These are a basic roll recipe, without too much egg, so they are light, white and fluffy and taste very good. I made them last year as well as this year, and we loved them both times. This is from the Fleischman’s Bake It Easy Yeast cookbook, a staple in my house. Although it was published in 1973, and retails on Amazon for $196.00 (gotta love those bots), this recipe can also be found on Breadworld by Fleischman, which has many of the recipes I love.
4-3/4 to 5-1/4 cups all-purpose flour
1/3 cup sugar
2 envelopes yeast (or 4 1/2 tsp. yeast)
1-1/2 teaspoons salt
3/4 cup milk
3/4 cup water
1/4 cup butter, melted
For top, if desired: 1/4 cup butter, melted
Combine 2 cups flour, sugar, undissolved yeast and salt in a large mixer bowl. Heat milk, water, and 1/4 cup butter until very warm (120° to 130°F). Stir into flour mixture. Beat 2 minutes at medium speed of electric mixer, scraping bowl occasionally. Add egg and 1/2 cup flour; beat 2 minutes at high speed. Stir in enough remaining flour to make a soft dough. Knead on lightly floured surface until smooth and elastic, about 8 to 10 minutes. Cover; let rest 10 minutes. (Or, if desired, place dough in a greased bowl, cover with plastic wrap, and allow to rise in refrigerator for 12 to 24 hours.)

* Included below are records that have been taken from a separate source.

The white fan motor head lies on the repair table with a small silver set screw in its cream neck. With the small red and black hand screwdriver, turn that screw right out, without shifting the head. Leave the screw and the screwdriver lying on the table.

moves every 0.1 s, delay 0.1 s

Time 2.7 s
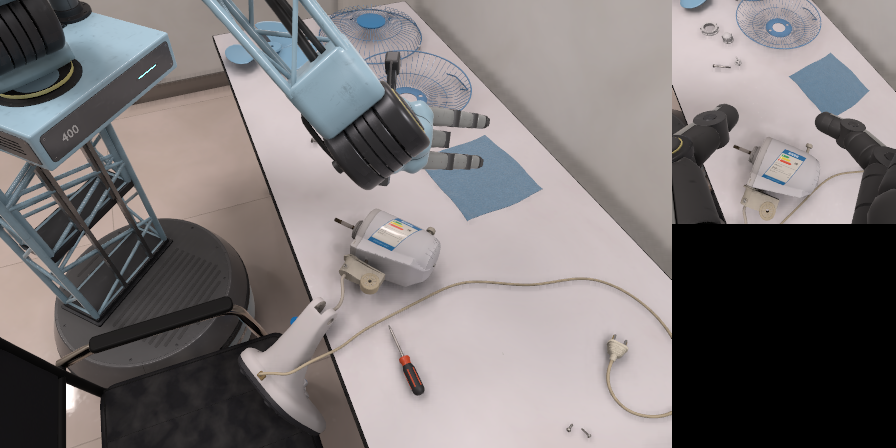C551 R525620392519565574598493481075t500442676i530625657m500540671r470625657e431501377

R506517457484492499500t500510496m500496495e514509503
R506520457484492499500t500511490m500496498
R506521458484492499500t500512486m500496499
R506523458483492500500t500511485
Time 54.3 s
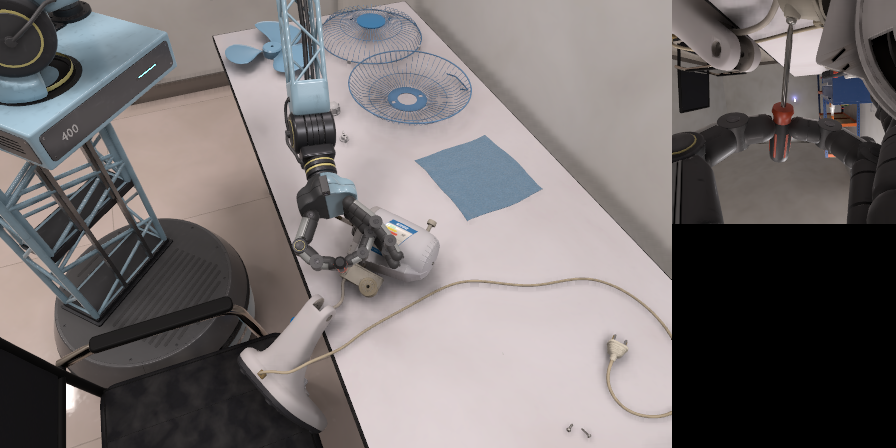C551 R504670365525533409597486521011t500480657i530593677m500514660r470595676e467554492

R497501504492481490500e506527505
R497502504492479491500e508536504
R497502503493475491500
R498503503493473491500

Divide dough in half; roll each half to a 12-inch square, about 1/4-inch thick. Cut each into 6 (12 x 2-inch) strips. Cut each strip into 3 (4 x 2-inch) rectangles. Brush each rectangle with melted butter. Crease rectangles slightly off center with dull edge of knife and fold at crease. Arrange in rows, slightly overlapping, on greased baking sheets, with shorter side of each roll facing down. Allow 1/4-inch of space between each row. Cover; let rise in warm, draft-free place until doubled in size, about 30-45 minutes. Take the time to let them get nicely risen.
Bake in preheated 400°F oven for 13 to 15 minutes or until done. Remove from sheets; cool on wire rack. Brush with more melted butter, if desired.
NOTE: I do not like the RapidRise yeast, as I feel the breads go too stale when using that (must be the conditioners they have in there, or something). Regular yeast is what I used, but made sure to allow a bit more time for the rising.